Никитин шумно одобрил его, моряки, покрасневшие от возмущения, опустили головы. Кондратенко и Белый подавали какие‑то сигналы Стесселю, видимо желая его остановить.

Витгефт опять быстро вскочил с кресла.

— Слова вашего превосходительства я могу принять лишь за плохую, оскорбительную для нас, моряков, шутку, — начал он. — Ответить же на поставленный вами вопрос очень просто: вверенная мне эскадра до конца выполнит свой долг перед царем я родиной…

— …и будет по‑прежнему стоять в порту, прячась от японцев? — спросил Никитин.

— Более чем двойное превосходство в силах японской эскадры лишает нас возможности вступить с ней в открытый бой. Поэтому мы должны стремиться к уничтожению ее по частям, возможность чего представляется далеко не всегда.

— Поэтому вы и собираетесь ждать у моря погоды? — вставил Стессель.

— Ваше превосходительство знает, что эскадра отдала на сухопутный фронт около ста орудий, чем способствовала укреплению обороны крепости, — заметил с места, командир порта адмирал Григорович.

— Было бы лучше, если бы моряки позаботились об уничтожении японской эскадры, — буркнул Никитин.

— Мы делаем все, что в наших силах, чтобы нанести наибольший вред неприятелю… — начал было снова Витгефт.

— Поэтому‑то и сидите в этой артурской луже и предпочитаете плавать не в Желтом море, а на берегу в море шампанского, — иронизировал Никитин.

— Как только поврежденные корабли будут исправлены и войдут в строй, с помощью бога и покровителя моряков Николая‑угодника попытаем свое счастье в ратном подвиге с японцами.

— Пока что Николай‑угодник, по‑видимому, помогает больше япошкам, чем вам, — заметил Рейс.

— Довольно разговаривать, господа, — оборвал пререкания Стессель. — Наша эскадра еще не выполнила своего долга перед царем и родиной. Тринадцатого мая во время Цзинджоуского боя командиры «Отважного»и «Гремящего»— Лебедев и Цвигман — приказали разобрать свои машины и не вышли в море. Я считаю это прямой изменой. Оба эти преступника мною арестованы и будут судимы по законам военного времени, как бы против этого ни протестовал адмирал Витгефт. Обоих повешу на казачьем плацу! — неистовствовал Стессель. — Всех, кто за них будет заступаться, я тоже сочту за изменников со всеми вытекающими — отсюда последствиями. Я заставлю флот служить России и русскому царю, а не японскому микадо! — потрясал кулаками генерал.

— Это слишком! Я не считаю здесь больше возможным присутствовать, — совсем растерялся Витгефт.

— Вношу предложение сделать перерыв, — спокойно проговорил Кондратенко.

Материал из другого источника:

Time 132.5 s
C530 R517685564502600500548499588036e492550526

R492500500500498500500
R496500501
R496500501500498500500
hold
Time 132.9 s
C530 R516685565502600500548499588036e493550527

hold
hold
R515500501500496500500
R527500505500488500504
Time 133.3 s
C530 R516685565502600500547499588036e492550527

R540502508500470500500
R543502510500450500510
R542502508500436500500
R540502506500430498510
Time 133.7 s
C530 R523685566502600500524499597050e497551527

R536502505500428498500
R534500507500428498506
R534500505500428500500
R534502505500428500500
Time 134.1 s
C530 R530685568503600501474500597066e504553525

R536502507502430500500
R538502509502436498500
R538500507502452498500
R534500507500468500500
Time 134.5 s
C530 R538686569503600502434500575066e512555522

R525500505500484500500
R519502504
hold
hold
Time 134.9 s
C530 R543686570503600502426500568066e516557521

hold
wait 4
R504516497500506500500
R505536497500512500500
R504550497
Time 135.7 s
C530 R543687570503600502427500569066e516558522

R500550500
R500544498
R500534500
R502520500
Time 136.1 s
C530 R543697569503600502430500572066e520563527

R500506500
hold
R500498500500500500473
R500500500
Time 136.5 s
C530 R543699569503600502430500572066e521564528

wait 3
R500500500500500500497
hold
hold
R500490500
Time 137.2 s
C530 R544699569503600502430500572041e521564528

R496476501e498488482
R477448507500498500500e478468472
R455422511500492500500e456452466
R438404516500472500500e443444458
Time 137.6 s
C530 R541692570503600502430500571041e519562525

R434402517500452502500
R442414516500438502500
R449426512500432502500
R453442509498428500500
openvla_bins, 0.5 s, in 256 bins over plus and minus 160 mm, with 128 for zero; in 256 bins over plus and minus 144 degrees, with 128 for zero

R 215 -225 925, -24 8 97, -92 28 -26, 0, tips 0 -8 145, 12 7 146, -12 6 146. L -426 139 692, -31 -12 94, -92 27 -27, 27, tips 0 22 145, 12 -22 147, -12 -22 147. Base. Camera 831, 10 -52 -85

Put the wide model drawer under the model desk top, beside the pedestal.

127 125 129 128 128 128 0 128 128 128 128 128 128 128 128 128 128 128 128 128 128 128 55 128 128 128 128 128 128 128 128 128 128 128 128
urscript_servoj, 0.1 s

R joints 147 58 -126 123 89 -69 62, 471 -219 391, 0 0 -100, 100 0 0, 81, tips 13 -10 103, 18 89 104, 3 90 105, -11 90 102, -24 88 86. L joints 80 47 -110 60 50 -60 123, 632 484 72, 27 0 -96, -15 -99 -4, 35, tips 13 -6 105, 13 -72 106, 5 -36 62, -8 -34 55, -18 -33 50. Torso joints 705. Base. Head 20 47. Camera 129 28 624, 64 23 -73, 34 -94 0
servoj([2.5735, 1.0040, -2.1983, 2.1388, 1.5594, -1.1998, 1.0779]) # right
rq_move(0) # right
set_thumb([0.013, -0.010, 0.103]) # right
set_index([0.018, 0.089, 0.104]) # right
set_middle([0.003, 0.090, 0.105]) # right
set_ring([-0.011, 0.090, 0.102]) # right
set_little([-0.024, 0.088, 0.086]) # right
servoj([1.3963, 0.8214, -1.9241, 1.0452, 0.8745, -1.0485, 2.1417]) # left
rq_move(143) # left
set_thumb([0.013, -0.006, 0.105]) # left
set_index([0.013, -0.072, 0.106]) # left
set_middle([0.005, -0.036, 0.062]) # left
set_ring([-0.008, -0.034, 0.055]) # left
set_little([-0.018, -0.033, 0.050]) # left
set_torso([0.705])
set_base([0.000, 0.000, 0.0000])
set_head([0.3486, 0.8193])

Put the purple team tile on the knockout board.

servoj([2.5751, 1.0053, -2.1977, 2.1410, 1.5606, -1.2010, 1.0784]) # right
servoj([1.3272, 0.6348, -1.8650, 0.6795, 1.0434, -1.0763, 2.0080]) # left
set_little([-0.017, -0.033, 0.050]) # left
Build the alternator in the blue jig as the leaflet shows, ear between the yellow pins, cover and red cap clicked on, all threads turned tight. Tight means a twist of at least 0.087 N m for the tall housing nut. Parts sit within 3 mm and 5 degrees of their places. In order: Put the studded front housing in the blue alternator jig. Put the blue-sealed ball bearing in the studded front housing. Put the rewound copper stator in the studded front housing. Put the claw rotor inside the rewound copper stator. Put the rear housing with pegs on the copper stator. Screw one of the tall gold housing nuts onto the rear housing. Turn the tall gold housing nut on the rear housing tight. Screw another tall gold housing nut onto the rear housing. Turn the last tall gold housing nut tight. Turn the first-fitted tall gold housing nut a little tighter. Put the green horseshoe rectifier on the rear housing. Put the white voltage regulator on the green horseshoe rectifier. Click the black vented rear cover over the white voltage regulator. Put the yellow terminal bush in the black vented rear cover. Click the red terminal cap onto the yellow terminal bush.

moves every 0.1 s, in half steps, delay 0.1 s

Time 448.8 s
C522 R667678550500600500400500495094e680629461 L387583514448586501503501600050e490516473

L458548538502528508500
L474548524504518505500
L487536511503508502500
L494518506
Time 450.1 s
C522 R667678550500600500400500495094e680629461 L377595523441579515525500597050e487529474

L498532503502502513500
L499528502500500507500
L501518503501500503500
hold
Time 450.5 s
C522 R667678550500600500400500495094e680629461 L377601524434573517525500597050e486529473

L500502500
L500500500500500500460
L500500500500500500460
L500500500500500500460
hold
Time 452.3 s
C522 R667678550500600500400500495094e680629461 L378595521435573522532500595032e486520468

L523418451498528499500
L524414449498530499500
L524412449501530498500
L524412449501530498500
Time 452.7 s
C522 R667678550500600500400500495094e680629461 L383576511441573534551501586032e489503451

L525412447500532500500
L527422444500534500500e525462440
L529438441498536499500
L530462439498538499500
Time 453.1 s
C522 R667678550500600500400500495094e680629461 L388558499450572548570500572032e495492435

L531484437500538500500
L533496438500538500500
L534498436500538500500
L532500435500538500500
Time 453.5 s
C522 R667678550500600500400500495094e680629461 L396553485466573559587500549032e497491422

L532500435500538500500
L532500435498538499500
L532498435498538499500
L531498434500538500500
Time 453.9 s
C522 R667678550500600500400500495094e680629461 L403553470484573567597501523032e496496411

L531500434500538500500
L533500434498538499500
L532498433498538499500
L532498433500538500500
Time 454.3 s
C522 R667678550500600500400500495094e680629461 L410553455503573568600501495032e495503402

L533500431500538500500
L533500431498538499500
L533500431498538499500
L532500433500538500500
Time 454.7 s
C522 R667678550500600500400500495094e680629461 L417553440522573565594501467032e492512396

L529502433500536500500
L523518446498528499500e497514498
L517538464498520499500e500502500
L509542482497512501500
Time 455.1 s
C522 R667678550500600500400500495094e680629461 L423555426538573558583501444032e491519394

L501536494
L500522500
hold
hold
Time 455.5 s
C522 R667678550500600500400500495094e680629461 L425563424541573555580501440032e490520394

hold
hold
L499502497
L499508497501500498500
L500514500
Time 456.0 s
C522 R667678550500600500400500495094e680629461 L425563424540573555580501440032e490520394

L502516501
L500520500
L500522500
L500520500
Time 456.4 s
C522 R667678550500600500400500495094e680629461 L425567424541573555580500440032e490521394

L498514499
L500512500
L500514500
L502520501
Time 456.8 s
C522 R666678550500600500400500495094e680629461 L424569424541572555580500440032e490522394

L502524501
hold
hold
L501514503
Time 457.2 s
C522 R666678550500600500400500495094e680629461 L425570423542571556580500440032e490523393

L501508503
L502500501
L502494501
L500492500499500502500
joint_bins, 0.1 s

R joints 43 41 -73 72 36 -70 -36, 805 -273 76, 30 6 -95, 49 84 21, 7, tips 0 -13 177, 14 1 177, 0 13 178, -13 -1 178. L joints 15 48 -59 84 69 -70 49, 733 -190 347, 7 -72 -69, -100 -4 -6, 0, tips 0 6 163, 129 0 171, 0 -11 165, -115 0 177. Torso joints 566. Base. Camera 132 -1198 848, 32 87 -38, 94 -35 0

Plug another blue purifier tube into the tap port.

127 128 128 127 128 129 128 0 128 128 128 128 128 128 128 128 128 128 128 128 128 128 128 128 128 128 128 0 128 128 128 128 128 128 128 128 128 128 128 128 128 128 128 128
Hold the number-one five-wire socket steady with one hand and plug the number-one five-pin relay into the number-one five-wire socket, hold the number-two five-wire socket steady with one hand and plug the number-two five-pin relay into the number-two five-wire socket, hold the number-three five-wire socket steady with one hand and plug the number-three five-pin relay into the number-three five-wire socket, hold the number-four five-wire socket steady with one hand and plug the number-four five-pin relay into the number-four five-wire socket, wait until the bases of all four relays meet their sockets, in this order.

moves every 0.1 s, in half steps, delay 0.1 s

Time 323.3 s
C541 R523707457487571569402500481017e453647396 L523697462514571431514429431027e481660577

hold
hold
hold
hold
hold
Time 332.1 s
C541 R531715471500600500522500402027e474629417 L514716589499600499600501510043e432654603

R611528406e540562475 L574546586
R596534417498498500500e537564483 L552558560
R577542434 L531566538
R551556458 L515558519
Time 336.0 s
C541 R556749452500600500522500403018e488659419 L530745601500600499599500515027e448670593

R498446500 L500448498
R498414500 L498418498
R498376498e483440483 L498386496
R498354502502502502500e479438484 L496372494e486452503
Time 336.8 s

Все его поддержали и с шумом поднялись с мест. Кондратенко и Белый обратились к Стесселю с просьбой быть в дальнейшем сдержанней.

— Не следует забывать, Анатолий Михайлович, что ход сегодняшнего совещания будет известен и наместнику, — предупреждал Белый. — Он же, как ты знаешь, души не чает в моряках.

— Адмирал Витгефт лишь строго проводит в жизнь указания наместника о необходимости, елико возможно, беречь нашу эскадру, — вторил ему Кондратенко.

— А вы как смотрите на это, Виктор Александрович? — обратился Стессель к Рейсу.

— По‑моему, ваше превосходительство, пусть сперва моряки ответят на поставленные — вами вопросы, — посоветовал Рейс. — А затем» будет уже видно, что говорить дальше.

— Прошу занять места, заседание продолжается, — зычным командирским голосом предложил Стессель. — Кто желает высказаться? — спросил он, когда все заняли свои места.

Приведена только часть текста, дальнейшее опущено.